Your statement makes some unsafe assumptions. Mental state has a strong effect on ability to reproduce and raise offspring. Cancer rarely has an onset early enough to be a factor in this and the traits aren't something that can be "sensed" by potential reproductive partners. Evolution is blind to debilitations that don't impact reproductive ability (this is the same reason our natural healthy lives aren't much longer, on average, than the time it takes for us to be successful grandparents).
Maybe in a few hundred years with a society that stagnated with the exception of a strong stigma being placed on reproduction with people pre-disposed to cancer you'd see a natural reduction in the traits.
Similarly, schizophrenia doesn't usually kick in until your early 20's for males, and early 30's for females, which leaves plenty of time for reproduction, especially in centuries past when we grew up faster.
I found this claim dubious as well. It incorrectly assumes that evolution will cull 'bad' traits and reward 'good' ones. Tell me, what is the evolutionary advantage of the appendix? Fingerprints? The number of human chromosomes?
All we know is that these traits are survivable which says nothing of any advantage or disadvantage they may confer.

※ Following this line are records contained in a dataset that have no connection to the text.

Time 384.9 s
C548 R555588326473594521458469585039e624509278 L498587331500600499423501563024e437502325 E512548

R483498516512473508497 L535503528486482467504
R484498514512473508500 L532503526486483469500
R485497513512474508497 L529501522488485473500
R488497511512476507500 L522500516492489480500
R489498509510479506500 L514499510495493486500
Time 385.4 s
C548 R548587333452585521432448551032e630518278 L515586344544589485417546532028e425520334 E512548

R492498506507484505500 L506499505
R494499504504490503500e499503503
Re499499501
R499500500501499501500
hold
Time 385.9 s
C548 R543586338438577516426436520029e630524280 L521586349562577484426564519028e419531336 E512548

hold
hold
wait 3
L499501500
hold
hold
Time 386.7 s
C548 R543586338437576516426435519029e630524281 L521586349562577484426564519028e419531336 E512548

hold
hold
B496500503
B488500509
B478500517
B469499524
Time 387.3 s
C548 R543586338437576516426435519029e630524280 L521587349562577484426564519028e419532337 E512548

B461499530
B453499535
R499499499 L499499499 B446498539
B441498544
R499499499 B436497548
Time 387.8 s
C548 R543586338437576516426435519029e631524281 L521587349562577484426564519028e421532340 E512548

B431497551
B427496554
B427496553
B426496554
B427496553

The author (of the article and this comment) needs to understand evolution better.
"Disposable Soma" theory of aging: in species subject to high levels of predation or death due to other random events, it may be more adaptive to pump energy into reproducing rather than fighting cancer and otherwise maintaining the body.
However, if this were true, wouldn't that mean illnesses like Cancer would also have a survival advantage?